Sim. O domínio dedicado à prevenção de acidentes graves retoma a política de prevenção, o sistema de gestão da segurança, o plano de emergência interno e a informação às populações. Um referencial dedicado às instalações de categoria A permite ir mais longe neste vetor.

Quanto tempo demora a avaliação?

A versão curta preenche se numa sessão de trabalho com o responsável HSE do local. A versão completa, em modo colaborativo com a exploração, a geotecnia e a direção financeira, decorre ao longo de uma a duas semanas, sendo a maior parte do tempo dedicada a reunir os documentos comprovativos.

É possível comparar vários locais entre si?

Sim. Cada local é avaliado com o mesmo referencial, o que torna as pontuações por domínio comparáveis entre unidades de negócio e ao longo do tempo. As auditorias consolidam se num roteiro transversal que reúne as ações comuns em vez de as duplicar.

É possível adaptar o referencial às nossas instalações?

Sim.
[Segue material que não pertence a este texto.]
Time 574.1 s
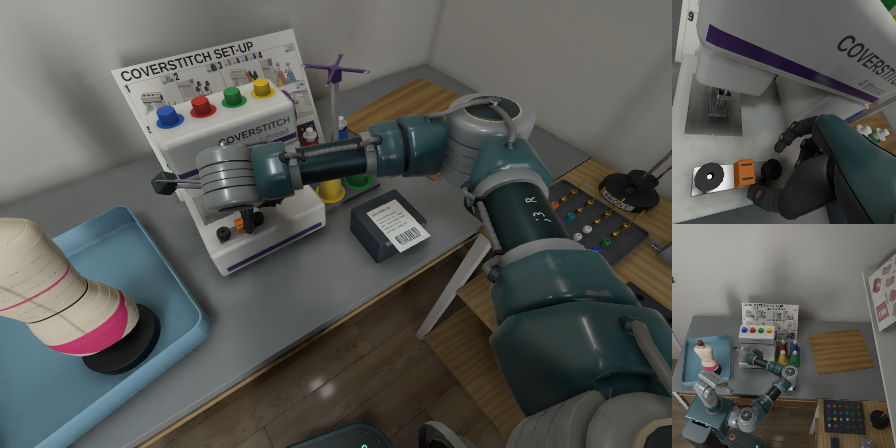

Os domínios, as perguntas e os níveis são modificáveis. A IA aperfeiçoa as formulações segundo a natureza das suas instalações, ou constrói uma versão a partir das suas licenças de exploração e dos seus planos de gestão de resíduos.

Como ajuda o diagnóstico a calibrar a garantia financeira?

O domínio dedicado avalia o método de cálculo, o âmbito coberto e a frequência de revisão. Os desvios constatados alimentam o plano de ação, com o custo e o prazo das prestações correspondentes em contrapartida, o que dá uma base documentada às discussões com a autoridade e os auditores financeiros.

Onde estão alojados os dados?

Em França, na OVH, com cópia de segurança na Scaleway. Nenhuma transferência fora da União Europeia. Os modelos de IA utilizados podem ser selecionados, incluindo entre soluções europeias.